The machine learning algorithm calculated how important each weather parameter was to performance. Not surprisingly, air temperature was the biggest factor, scoring 40 percent of the “feature importance score”. They were followed by relative humidity (26 percent), solar radiation (18 percent), and wind speed (16 percent). According to a study I wrote last year, this suggests that cloud cover is just as important as the lack of wind to walk fast. This, of course, depends on other factors: cloud cover is more important on a hot day than on a cool one, and headwinds will slow you down no matter what the temperature.

As for the mild meteorological spot, the overall conclusion was that a WBGT between 45.5 and 59 degrees Fahrenheit is best. This is interesting because the World Athletics guidelines are “neutral” conditions because they are a WBGT between 50 and 64.4 degrees. To walk fast, the best temperatures seem to be a little cooler than you think. If you dare outside this area, expect a slowdown of about 0.3 to 0.4 percent per WBGT. Of course, few of us have easy access to WBGT measurements.

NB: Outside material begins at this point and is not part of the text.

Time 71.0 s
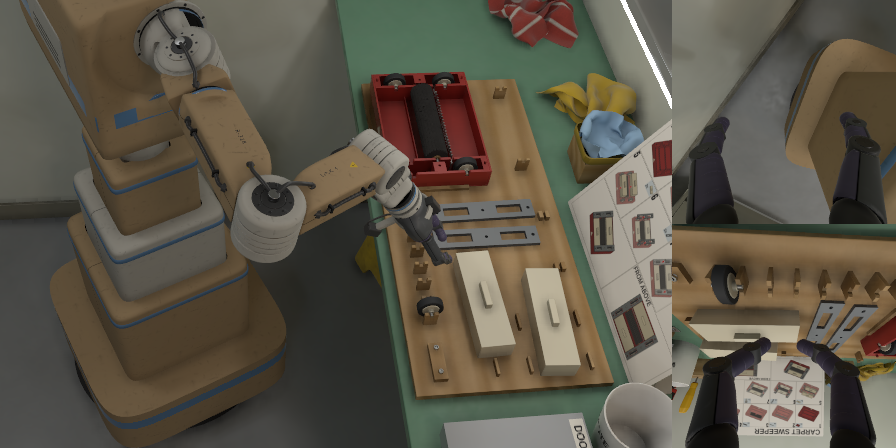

If you look only at the air temperature, the sweet spot is between 50 and 63.5 degrees, which is a little warmer than I expected.

However, there are more nuances when looking at individual events. Shorter races seem to cause less heat: the 5,000-meter temperature peak is 59 degrees; It is 50 degrees for 10,000 meters; and it’s 45.5 degrees for the marathon, which is getting cold. (Running races is another story: it’s a more efficient movement than running, which means more of the energy you burn is lost as heat, which is why most of the heat sickness at elite track meetings is thought to occur to race runners.)

Finally, the practical part. Here’s a chart prepared by the authors for marathons of various paces that shows how much you should expect to slow down depending on air temperature, WBGT, or heat index.

(Photo: Medicine & Science in Sports & Exercise)

These calculations are based on very elite runners who are different from you and me. They move fast, which generates a lot of heat and can lead to cooler temperatures. In contrast, they do not carry much insulation, which may prefer warmer temperatures. Of course, you can make some rough extrapolations from this chart: if the weather conditions suggest that a two-hour marathoner will slow down for two minutes, you can calculate that a four-hour marathoner can slow down in a four-minute front row. “But keep in mind that your mileage may change.”